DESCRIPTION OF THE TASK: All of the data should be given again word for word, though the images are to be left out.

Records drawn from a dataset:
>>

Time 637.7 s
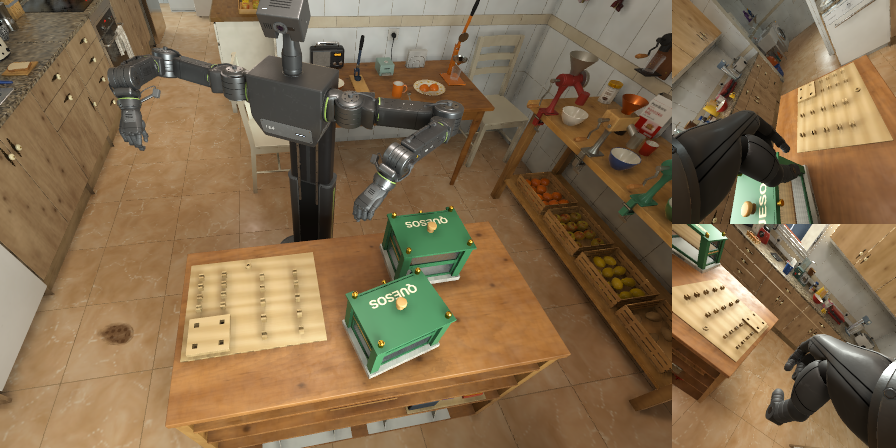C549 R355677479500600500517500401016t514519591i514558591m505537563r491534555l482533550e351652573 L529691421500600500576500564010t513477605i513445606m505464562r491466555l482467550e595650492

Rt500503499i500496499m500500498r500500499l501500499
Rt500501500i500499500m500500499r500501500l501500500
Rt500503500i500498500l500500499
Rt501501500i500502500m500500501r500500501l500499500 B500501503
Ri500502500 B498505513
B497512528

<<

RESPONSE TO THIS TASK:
Time 637.7 s
C549 R355677479500600500517500401016t514519591i514558591m505537563r491534555l482533550e351652573 L529691421500600500576500564010t513477605i513445606m505464562r491466555l482467550e595650492

Rt500503499i500496499m500500498r500500499l501500499
Rt500501500i500499500m500500499r500501500l501500500
Rt500503500i500498500l500500499
Rt501501500i500502500m500500501r500500501l500499500 B500501503
Ri500502500 B498505513
B497512528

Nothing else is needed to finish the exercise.